Love, sacrifice and the...

'Love' my Great-grandfather McQueen told me is to be treated as oil transported in palm, securely cradled but not tightly gripped. This bit of wisdom bothered me something awful, for I thought if it is so precious a thing why not carry it in a proper vessel.

Venus with a Mirror by Titian

Despite my lack of virtue I have your consideration and not due to flawless form or brilliant wit but habit.
This I cannot stomach so here in an attempt to be worthy of this tendre I will put forth effort at virtue.
Now with prudence anew I have decided to be unselfish and will give you up.
My love my care,
Simone

Saturday, October 2, 2010

Working too much and miss you all very much.

Also I've been reading Thomas Moore love this one especially.
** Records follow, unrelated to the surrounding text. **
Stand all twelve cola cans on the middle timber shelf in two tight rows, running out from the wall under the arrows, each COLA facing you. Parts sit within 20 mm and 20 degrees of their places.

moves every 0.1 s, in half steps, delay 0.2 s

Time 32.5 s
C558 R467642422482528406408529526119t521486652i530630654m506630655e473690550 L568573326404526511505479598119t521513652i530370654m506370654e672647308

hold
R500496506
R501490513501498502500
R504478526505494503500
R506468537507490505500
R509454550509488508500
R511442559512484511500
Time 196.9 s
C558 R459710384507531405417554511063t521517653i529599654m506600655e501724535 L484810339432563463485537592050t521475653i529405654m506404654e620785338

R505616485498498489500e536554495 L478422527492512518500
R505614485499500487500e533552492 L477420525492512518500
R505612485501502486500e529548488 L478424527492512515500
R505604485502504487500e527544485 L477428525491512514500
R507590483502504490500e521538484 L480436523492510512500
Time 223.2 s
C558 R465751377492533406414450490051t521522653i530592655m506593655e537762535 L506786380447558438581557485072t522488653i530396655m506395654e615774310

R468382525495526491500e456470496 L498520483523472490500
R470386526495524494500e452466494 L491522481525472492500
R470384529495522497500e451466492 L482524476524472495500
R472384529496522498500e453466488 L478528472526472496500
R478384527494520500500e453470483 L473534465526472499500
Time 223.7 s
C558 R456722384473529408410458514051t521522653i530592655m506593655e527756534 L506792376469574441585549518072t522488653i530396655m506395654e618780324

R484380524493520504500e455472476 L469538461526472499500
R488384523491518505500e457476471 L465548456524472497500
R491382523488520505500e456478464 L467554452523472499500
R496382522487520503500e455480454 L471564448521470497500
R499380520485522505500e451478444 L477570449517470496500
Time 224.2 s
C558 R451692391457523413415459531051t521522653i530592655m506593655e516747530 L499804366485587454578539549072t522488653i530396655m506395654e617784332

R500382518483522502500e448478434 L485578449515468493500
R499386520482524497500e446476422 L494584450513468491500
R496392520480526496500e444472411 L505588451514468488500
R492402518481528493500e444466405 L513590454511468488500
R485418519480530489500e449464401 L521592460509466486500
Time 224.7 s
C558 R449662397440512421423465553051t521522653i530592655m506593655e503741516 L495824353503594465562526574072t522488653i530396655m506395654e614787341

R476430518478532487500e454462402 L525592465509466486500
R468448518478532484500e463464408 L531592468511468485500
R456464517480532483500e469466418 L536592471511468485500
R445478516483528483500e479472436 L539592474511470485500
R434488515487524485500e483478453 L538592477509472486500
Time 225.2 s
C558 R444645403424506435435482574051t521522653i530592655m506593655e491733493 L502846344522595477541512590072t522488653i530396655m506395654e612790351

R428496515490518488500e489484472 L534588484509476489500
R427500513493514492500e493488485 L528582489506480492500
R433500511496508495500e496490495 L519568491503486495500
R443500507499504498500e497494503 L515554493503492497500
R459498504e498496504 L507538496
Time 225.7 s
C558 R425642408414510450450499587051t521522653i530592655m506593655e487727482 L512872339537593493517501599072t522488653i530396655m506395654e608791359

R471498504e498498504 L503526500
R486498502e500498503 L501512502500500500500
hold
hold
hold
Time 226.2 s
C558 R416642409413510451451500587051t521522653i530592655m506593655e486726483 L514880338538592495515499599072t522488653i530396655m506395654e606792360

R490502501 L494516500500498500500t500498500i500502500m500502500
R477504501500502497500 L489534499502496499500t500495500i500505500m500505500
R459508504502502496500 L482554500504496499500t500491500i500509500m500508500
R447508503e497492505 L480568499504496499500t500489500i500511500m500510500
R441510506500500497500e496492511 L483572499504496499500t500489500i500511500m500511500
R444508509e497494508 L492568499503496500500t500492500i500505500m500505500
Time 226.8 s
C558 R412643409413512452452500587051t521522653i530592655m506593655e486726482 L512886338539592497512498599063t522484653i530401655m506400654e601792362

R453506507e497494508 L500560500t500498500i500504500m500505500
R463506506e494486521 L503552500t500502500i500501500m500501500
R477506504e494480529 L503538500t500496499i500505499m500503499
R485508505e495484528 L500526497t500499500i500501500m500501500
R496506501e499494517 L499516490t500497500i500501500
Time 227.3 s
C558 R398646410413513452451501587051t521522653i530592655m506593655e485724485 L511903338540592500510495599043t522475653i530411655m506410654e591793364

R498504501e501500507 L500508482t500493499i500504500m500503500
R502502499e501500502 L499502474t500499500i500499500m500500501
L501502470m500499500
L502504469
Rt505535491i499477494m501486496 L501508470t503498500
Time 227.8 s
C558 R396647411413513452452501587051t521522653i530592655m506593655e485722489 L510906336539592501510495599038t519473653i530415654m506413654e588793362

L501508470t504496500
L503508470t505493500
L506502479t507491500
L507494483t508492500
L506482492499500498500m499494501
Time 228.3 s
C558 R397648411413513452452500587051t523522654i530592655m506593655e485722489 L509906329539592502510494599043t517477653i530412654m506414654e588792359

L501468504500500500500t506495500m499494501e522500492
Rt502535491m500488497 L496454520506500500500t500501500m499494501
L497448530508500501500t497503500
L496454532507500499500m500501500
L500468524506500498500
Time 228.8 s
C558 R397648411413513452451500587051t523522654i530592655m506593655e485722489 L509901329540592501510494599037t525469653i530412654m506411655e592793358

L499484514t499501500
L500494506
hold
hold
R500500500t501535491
Portrait D'une Jeune Femme by Albert Besnard

To ......
           by Thomas Moore

                                      When I loved you, I can't but allow
                                      I had many an exquisite minute;
                                      But the scorn that I feel for you now
                                      Hath even more luxury in it.
                                                                                        Thus, whether we're on or we're off,
                                                                                        Some witchery seems to await you;
                                                                                        To love you was pleasant enough,
                                                                                        And, oh! 'tis delicious hate you!